Cukor fera exception. Et pour bien des raisons : intellectuel new yorkais, issu du théâtre, précédé donc d'une réputation de snobinard, juif, homosexuel (ces deux derniers critères lui valurent d'être congédié du tournage d'Autant en emporte le vent à la demande de Clark Gable), on imagine qu'il n'a pas toujours eu la partie facile. Malgré des premiers films empesés, statiques, relevant du plus mauvais théâtre filmé, caractéristiques de cette période de transition, Cukor eut la chance de rencontrer très tôt un gros succès avec What price Hollywood? puis une actrice pour le moins charismatique en la personne de Katherine Hepburn (8 films sous sa direction). C'est évidemment à propos de ses actrices (le listing ahurissant ne ferait que doubler le volume de cet article...) qu'il se montre le plus loquace et le plus chaleureux. Encore épargné par le gâtisme et la nostalgite aiguë, il s'affiche par ailleurs résolument optimiste et plutôt bonne pâte face aux travers d'Hollywood, que ce soit la rigidité des studios de l'ancien temps ou les atermoiements de la génération qui a pris relève.
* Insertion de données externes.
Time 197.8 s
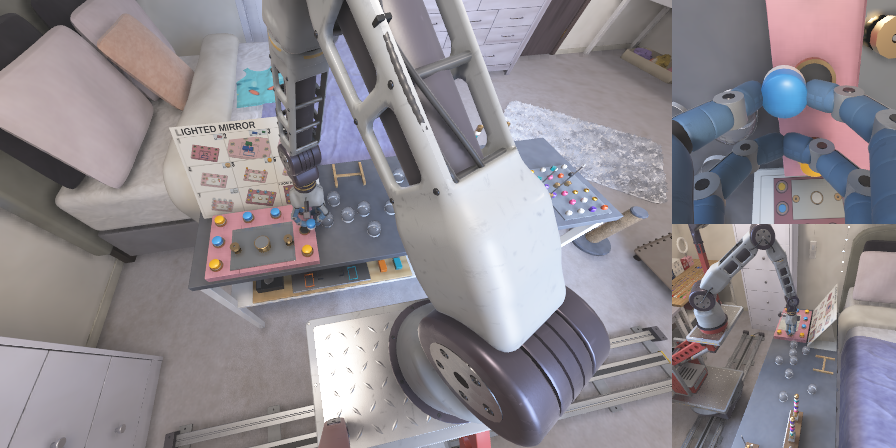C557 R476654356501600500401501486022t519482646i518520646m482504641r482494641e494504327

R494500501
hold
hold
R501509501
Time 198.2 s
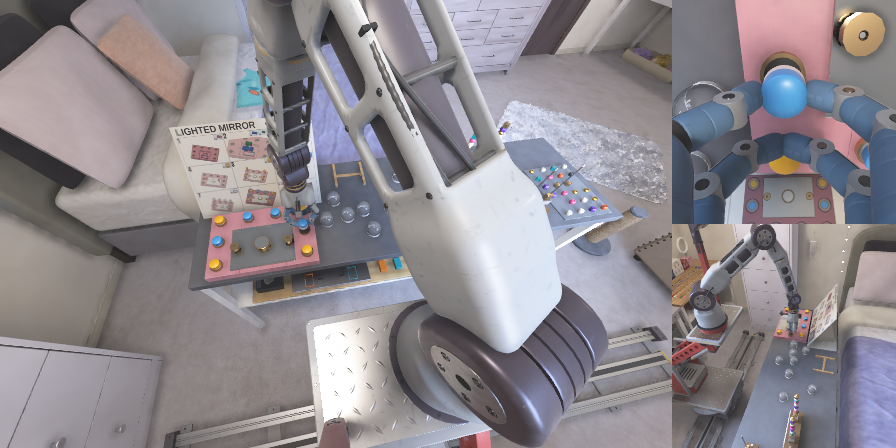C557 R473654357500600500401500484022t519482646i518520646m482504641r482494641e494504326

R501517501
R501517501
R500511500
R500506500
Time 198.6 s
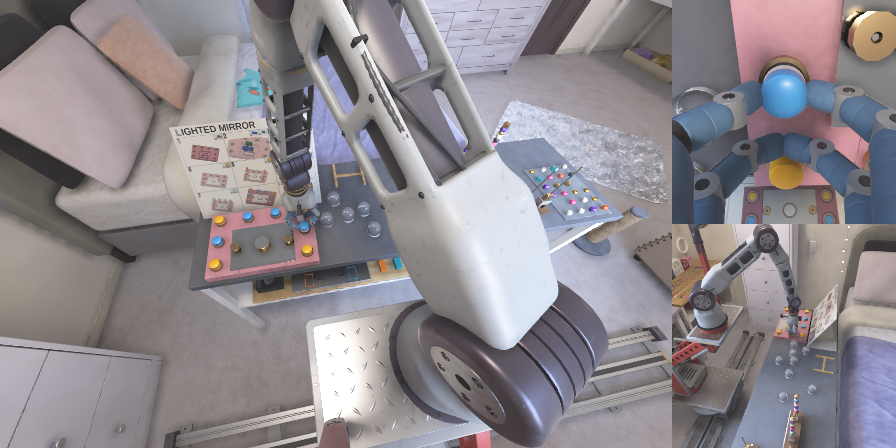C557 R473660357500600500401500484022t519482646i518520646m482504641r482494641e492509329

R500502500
Au-delà du mythe, Hollywood fut une pépinière de talents mais, dans son fonctionnement, une sacrée pétaudière qui décourage l'analyse et, dans ses accomplissements, défie toute logique. Le pragmatisme obstiné de Bogdanovich, mâtiné d'une pointe de complaisance, lui a permis d'amasser un inestimable trésor. Avant chaque entretien, ses exposés liminaires regorgent déjà d'observations savoureuses et passionnantes. Sur ce qui a été comme une seconde ruée vers l'Ouest, en se refusant à n'imprimer que la légende, cette somme est à défricher pas à pas, telle une intarissable mine d'or.
Cette large revue d'effectif vient compléter et enrichir les ouvrages de Tavernier et Coursodon sur de semblables territoires. Précisons que l'indispensable Vulgate de ces derniers, 50 ans de cinéma américain, épuisée depuis trop longtemps, devrait bientôt revenir en librairie sous le titre de 100 ans de cinéma américain et malgré le travail colossal à mener, notre impatience est à son comble.
Gageons que le second volume des entretiens de Bogdanovich devrait - restons prudents - nous parvenir avant. Il est annoncé pour avril et réunira un nouvel Olympe : Alfred Hitchcock, Otto Preminger, Sidney Lumet, Robert Aldrich, Don Siegel, Frank Tashlin, Edgar G. Ulmer, Chuck Jones et Joseph H. Lewis.